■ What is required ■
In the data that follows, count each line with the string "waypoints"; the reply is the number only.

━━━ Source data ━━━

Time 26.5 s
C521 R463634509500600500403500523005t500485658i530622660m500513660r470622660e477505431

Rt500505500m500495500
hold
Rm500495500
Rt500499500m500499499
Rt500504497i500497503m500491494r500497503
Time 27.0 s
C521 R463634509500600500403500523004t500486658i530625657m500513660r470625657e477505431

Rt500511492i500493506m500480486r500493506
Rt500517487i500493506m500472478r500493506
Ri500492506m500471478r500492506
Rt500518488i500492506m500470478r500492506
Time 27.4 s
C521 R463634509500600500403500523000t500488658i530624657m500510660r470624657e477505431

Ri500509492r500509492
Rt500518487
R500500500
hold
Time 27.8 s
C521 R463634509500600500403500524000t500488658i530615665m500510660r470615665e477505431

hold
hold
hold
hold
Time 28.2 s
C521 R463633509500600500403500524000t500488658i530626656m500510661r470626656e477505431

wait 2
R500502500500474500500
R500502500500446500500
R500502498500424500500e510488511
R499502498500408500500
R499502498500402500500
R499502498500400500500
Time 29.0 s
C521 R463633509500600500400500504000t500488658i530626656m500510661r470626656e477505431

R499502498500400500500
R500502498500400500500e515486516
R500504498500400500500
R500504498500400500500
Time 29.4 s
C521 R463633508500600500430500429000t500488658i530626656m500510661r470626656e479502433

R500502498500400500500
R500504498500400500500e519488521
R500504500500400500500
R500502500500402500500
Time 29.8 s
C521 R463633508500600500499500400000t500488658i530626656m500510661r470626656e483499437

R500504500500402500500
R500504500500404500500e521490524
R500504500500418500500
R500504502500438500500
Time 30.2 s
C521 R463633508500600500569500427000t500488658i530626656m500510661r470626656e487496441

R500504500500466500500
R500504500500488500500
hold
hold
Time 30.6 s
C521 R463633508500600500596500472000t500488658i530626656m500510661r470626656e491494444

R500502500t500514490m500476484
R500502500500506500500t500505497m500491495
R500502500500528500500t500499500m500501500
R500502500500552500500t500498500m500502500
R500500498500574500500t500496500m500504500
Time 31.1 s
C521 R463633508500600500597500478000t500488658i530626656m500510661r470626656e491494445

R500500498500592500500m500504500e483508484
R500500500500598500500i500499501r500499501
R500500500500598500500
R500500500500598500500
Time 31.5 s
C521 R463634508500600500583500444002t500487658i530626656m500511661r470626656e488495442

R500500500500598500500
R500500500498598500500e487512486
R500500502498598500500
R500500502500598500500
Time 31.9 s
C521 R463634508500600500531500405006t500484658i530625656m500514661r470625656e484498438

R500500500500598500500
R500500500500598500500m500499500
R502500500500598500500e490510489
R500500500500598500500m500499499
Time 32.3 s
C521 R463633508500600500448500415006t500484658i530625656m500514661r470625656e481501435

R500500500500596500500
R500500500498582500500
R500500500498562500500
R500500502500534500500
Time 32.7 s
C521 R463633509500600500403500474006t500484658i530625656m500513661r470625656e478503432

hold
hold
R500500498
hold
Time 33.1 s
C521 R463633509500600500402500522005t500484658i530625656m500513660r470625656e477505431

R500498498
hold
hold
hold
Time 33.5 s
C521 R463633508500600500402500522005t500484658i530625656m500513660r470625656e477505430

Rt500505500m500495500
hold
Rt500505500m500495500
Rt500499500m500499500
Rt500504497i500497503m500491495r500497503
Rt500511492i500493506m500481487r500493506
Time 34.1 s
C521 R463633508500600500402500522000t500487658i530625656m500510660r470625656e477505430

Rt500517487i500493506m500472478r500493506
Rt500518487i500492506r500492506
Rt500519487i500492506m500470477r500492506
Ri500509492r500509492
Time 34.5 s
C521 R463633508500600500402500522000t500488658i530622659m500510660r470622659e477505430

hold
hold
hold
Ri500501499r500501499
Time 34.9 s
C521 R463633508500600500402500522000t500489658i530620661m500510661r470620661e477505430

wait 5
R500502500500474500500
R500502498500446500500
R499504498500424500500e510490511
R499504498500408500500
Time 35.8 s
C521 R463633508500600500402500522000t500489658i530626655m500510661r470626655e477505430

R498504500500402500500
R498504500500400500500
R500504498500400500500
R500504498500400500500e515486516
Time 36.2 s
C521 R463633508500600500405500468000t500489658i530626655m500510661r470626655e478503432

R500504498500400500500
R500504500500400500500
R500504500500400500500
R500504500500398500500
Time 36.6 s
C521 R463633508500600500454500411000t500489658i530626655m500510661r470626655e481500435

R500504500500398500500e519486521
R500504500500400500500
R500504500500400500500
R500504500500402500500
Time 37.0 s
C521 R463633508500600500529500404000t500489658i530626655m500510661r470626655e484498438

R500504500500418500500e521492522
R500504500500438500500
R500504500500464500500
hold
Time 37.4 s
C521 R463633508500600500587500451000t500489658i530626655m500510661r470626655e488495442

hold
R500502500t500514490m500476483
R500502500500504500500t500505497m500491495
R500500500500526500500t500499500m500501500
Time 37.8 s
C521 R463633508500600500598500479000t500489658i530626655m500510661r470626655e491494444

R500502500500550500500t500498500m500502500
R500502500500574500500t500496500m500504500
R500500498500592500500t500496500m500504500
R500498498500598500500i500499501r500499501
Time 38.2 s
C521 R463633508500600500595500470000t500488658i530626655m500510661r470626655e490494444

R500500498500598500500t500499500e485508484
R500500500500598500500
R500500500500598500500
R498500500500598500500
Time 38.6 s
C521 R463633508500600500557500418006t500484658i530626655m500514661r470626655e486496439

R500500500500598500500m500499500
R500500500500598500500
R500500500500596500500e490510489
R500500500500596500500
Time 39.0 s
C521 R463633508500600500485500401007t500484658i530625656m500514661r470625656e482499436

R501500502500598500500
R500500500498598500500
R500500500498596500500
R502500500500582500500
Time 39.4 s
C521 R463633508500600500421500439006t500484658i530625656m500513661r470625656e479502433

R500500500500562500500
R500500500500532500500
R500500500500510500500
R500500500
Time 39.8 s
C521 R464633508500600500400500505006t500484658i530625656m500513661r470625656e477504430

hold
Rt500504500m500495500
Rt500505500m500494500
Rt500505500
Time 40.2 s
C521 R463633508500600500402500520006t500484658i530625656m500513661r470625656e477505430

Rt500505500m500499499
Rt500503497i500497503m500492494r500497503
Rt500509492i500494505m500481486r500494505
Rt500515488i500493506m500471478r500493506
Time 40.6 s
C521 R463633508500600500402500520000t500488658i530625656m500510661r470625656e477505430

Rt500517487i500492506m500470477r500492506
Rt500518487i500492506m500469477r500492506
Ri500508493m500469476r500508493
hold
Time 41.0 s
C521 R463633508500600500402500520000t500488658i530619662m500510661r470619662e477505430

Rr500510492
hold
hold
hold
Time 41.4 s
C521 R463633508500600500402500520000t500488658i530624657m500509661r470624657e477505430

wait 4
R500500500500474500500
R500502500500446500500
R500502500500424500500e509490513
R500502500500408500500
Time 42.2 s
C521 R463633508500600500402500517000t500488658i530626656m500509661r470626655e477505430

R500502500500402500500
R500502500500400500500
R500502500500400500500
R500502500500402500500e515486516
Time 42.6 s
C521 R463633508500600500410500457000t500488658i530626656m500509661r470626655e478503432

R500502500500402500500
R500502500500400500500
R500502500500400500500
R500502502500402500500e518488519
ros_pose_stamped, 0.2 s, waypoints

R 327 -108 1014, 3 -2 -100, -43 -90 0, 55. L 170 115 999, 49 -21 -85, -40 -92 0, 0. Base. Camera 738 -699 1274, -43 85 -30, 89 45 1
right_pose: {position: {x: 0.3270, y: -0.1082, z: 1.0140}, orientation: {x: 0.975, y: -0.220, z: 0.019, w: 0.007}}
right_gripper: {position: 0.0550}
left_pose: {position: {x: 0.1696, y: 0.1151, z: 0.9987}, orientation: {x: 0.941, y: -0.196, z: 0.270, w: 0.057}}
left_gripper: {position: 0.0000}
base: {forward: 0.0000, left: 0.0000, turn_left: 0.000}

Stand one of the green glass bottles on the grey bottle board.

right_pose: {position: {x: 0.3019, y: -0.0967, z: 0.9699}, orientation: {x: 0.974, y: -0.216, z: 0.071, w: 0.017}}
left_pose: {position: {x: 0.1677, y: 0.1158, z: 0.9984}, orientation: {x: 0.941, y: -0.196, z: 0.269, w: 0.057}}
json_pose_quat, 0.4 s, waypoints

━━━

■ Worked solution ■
2